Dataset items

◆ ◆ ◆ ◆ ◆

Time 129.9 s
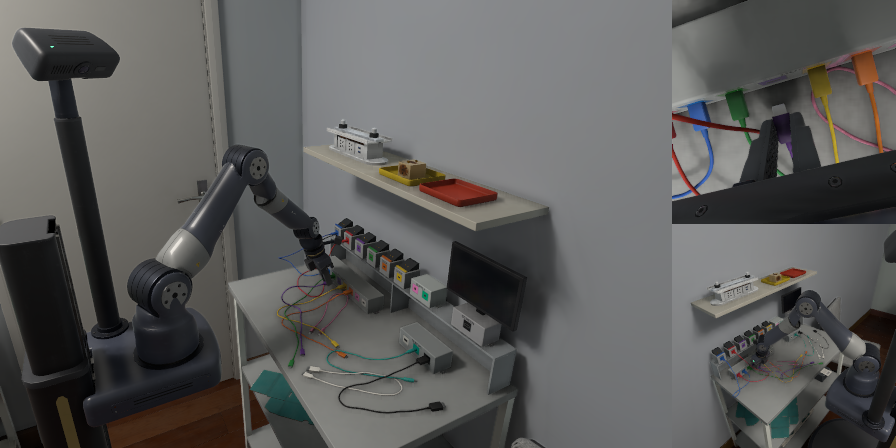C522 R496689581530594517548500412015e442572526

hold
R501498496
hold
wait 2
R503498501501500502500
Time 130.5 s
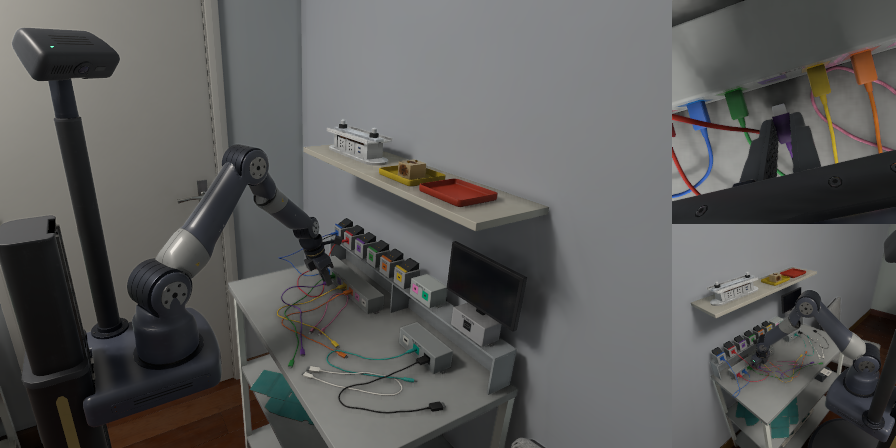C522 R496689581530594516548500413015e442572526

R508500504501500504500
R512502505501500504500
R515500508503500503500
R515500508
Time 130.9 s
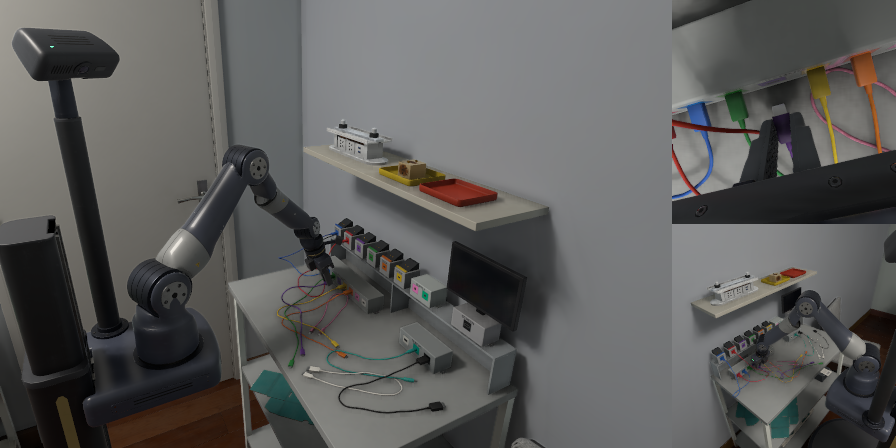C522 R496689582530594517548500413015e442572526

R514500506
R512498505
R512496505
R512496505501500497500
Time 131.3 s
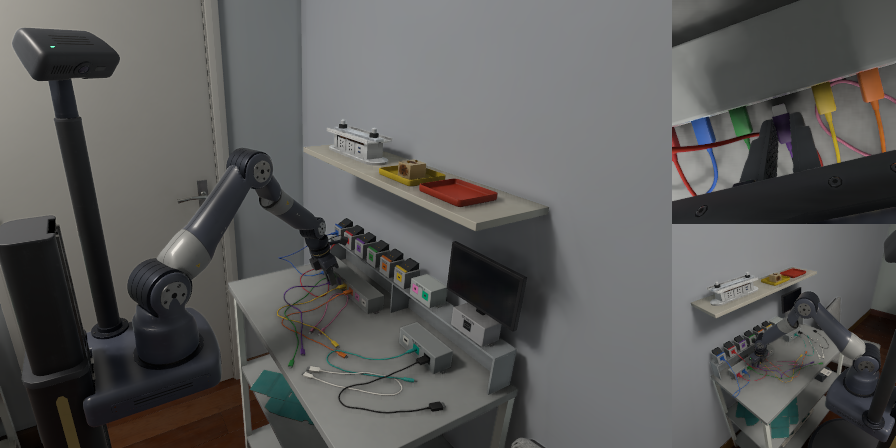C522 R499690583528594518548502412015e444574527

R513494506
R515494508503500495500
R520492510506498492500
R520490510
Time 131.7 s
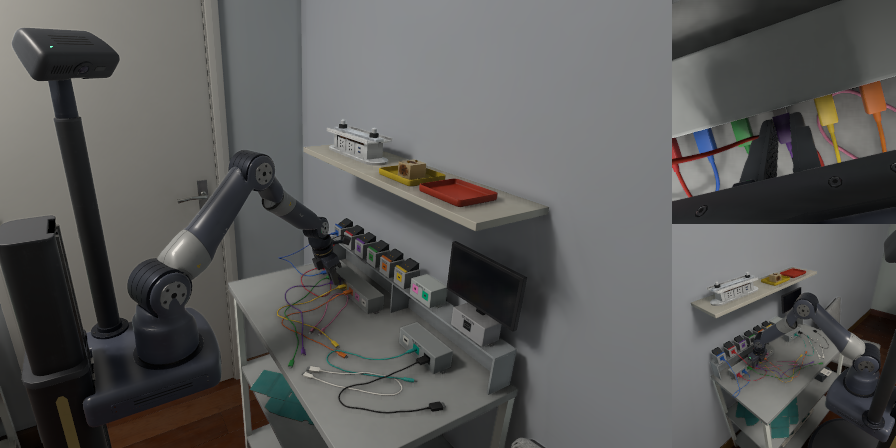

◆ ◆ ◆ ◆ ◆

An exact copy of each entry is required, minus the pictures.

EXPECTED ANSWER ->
Time 129.9 s
C522 R496689581530594517548500412015e442572526

hold
R501498496
hold
wait 2
R503498501501500502500
Time 130.5 s
C522 R496689581530594516548500413015e442572526

R508500504501500504500
R512502505501500504500
R515500508503500503500
R515500508
Time 130.9 s
C522 R496689582530594517548500413015e442572526

R514500506
R512498505
R512496505
R512496505501500497500
Time 131.3 s
C522 R499690583528594518548502412015e444574527

R513494506
R515494508503500495500
R520492510506498492500
R520490510
Time 131.7 s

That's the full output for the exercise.